Mary Oliver on Free Verse

Now that the writing contest is over and Fall is upon us (or we’re smack in the middle of it, whichever makes more sense), I am hitting the computer for work on my poetry manuscript and my memoir and won’t be spending as much time blogging.

Since I’ve been working with my poetry manuscript, I’ve been thinking a lot about poetry, and I like what Mary Oliver says about “free verse” in A Poetry Handbook:

Free verse is not, of course, free. It is free from formal metrical design, but it certainly isn’t free from some kind of design. Is poetry language that is spontaneous, impulsive? Yes, it is. Is it also language that is composed, considered, appropriate, and effective, though you read the poem a hundred times? Yes, it is. And this is as true of free verse as it is of metrical verse.

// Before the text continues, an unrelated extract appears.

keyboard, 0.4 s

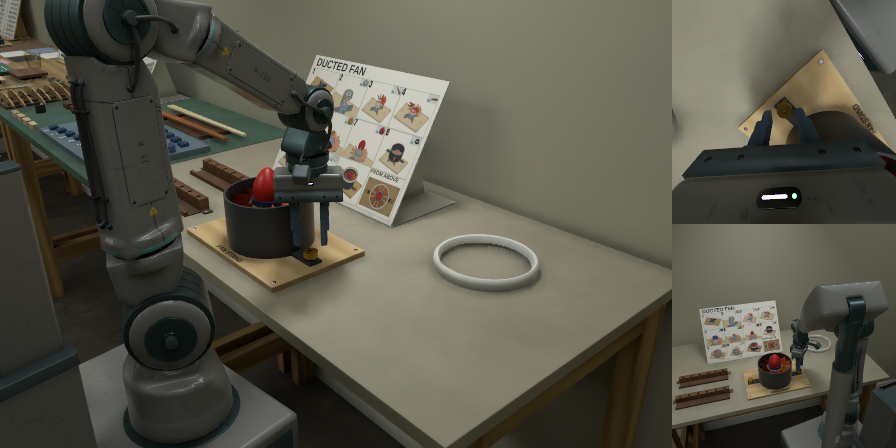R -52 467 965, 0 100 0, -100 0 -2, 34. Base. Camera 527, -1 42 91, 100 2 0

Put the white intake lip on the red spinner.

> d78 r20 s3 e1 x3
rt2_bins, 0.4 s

Merely hacking sentences into short lines because they look pretty and allow the reader to consider the words more carefully isn’t creating “composed, considered” free verse.

Deciding how to break up lines in poetry is the most difficult part.

For all of us buckling down to writing this fall:

Get to work and have fun!!


Filed under Blogging, Nonfiction, Poetry, Writing

18 responses to “Mary Oliver on Free Verse

  1. Best of luck and fun with your writing!

  2. I hope it’s a productive fall for you, Luanne! I love this time of year – but I do get a bit homesick for Michigan’s colorful maple and oak trees.

    • Luanne

      Shel, I’m dreaming of maples. I was just in northern California and it was about a week too early for most of the maples, but they were beginning to turn red. I almost cried. Thanks for your kind wishes.

  3. Luanne, I wish you a lovely autumn with productive and enjoyable writing hours.

  4. There’s something so invigorating about autumn. Good luck with your poetry manuscript and memoir, Luanne!

  5. Hope you have a very productive writing time, Luanne. And thanks for posting the quote about free verse from Mary Oliver 🙂

  6. Pingback: Poetry That Transends All Poetry | findingdoubt

  7. Dear Luanne,
    First off, good luck with your writing goals for this autumn. Your ability to maintain such focus is a true inspiration to me.
    Secondly, I hope that despite posting less frequently here you will find time to share more insight into the “workings” of poetry. I have never had the privilege to study poetry construction formally, but love the genre. I think that what you speak of here, the manner in which lines of poetry are constructed and divided, is incredibly interesting, but also baffling! It was the poetry of W.S. Merwin that really drove home the way that affects the way the poetry is interpreted. I look forward to your future posts on the subject.

    • Luanne

      Dawn, we will see how good I do at sticking to my goals! That’s a fun idea. I will try to share some thoughts here about poetry this fall. Thanks so much for sharing your idea. I hope you are doing well and working at your writing as well :).

  8. Luanne, your commitment to the craft is inspiring! I was just attempting to write some poetry and moved onto prose for today because those line breaks just weren’t happening for me. Some day, I really want to understand that more and work in and through the craft of poetry writing. All the best to you in your writing adventures!

  9. Luanne, enjoy the autumn, and enjoy your writing…. two beautiful things!!!

  10. “Merely hacking sentences into short lines because they look pretty and allow the reader to consider the words more carefully isn’t creating “composed, considered” free verse.”

    In a recent interview I did with Richard Wilbur, he referred to this as “shredded prose.” I like his definition. I keep that in mind when writing.